The Time Line Jan 20th through 30th
  • Friday Jan 20th-Amber's friends threw a murder mystery potluck going away party
  • Saturday Jan 21st-we rented a car from National and started the drive from Huntsville to Murfressboro AR and spent the night at the Diamond Oaks Inn B&B that we got engaged at. LOVE this B&B and if we go diamond hunting again we are so staying here. Its the main reason we took the route through AR to spend the night here.
  • Sunday Jan 22nd-we started the drive from AR to Mineola, TX to visit Dave and Judi, from there we went to Dallas, TX to visit Don, Donna, and Gary; that night we drove to Austin.
  • Monday Jan 23rd
  • Tuesday Jan 24th- we signed for our first apartment and wrote a list of items that took 1hr to write up that needed to be fixed in the apartment. The apartment wasn't as was expected from the website or the 'show apartment' but we were going to make do.
  • Wednesday Jan 25th-Amber spent two hours bleaching the very disgusting apartment, that evening we discovered an infestation of bed bugs.
  • Thursday Jan 26th-we signed for a different apartment on the 3rd floor, two patios, +120sqft extra for $10 more a month. It was much cleaner than the last apartment and had much more natural lighting.
  • Friday Jan 27th-the pod arrived and we started to unpack
  • Saturday Jan 28th- Amber watched the boys while Conor helped Kalen unpack the heavier items out of the pod
  • Sunday Jan 29th-Conor, Eric, and Pratik helped Kalen move stuff from his old apartment and the last item out of the pod. Kalen's couch was the hardest item to try to fit through the door, the boys ended up suspending it over the railing.
It took about 3 weeks to unpack and put the majority of everything away into the apartment. Though the two days during the move when we moved in and out of the first apartment, we didn't sleep so well due to the semantic feeling of bugs crawling on us in bed. Luckily we feel after spending 5 hours going through all of our stuff before removing it from the last apartment, we didn't bring any with us. So far its been almost a month from the time we signed for the other apartment and no bugs. I was told that we would laugh about this later. Though the thought of bugs is still lingering that we might have brought one with us.
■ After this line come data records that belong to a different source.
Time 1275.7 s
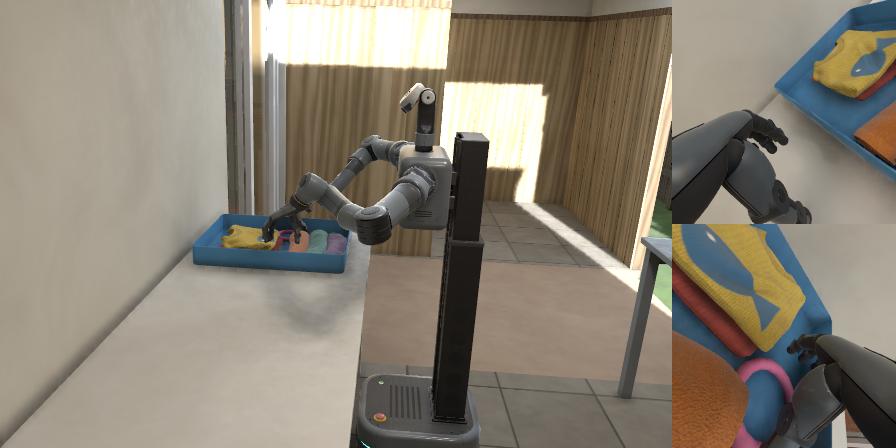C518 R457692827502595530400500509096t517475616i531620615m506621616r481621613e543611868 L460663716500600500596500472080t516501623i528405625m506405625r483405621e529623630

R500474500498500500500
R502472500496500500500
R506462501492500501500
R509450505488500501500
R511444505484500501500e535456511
Luckily, we also got a new dishwasher out of the deal though, my hands suffered for half a week washing dishes in very hard water conditions. My nails are still not right.

We also recycled old calendars to put in the drawers and cabinets instead of wall paper. And used the old packing tap off the plastic tubs that we close shut in the move.
On a funnier note, we cleaned house before Don and Donna came to visit last weekend. And about 20minutes before they showed up the long light bulbs in the kitchen ceiling went out. So we improvised with a lamp we weren't sure what to do with and stuck up on top of the fridge. At least its an energy efficient bulb. We actually have removed half of the bulbs out of the dining room and the bathrooms to reduce the amount of energy that is used in each room. We also have night lights that have on and off switches to use instead of the over head lights during the day time.
Kalen also built me a cedar box planter for the front patio. We put bulbs in so far and have a rosemary plant. I hope to put more in before I leave to go back home for the wedding.

And just in case you can't tell, we have a visitor :) I hope he stays so he can eat all those stupid flies that keep getting into the house
Kalen also built me a compost box (not pictured) its not much to look at. We got a Lowe's bucket that holes were drilled in the top. We got this because for a price point, it was a heck of a lot cheaper than apartment compost bins that range from $20 and $100. I think we ended up spending around $5 with tax for the bucket and the lid (sold separately). It holds about 5gallons and has a very sturdy handle. tub

Mom also sent some compost excellerant. So, hopefully it will decompose quick and wont start smelling too bad.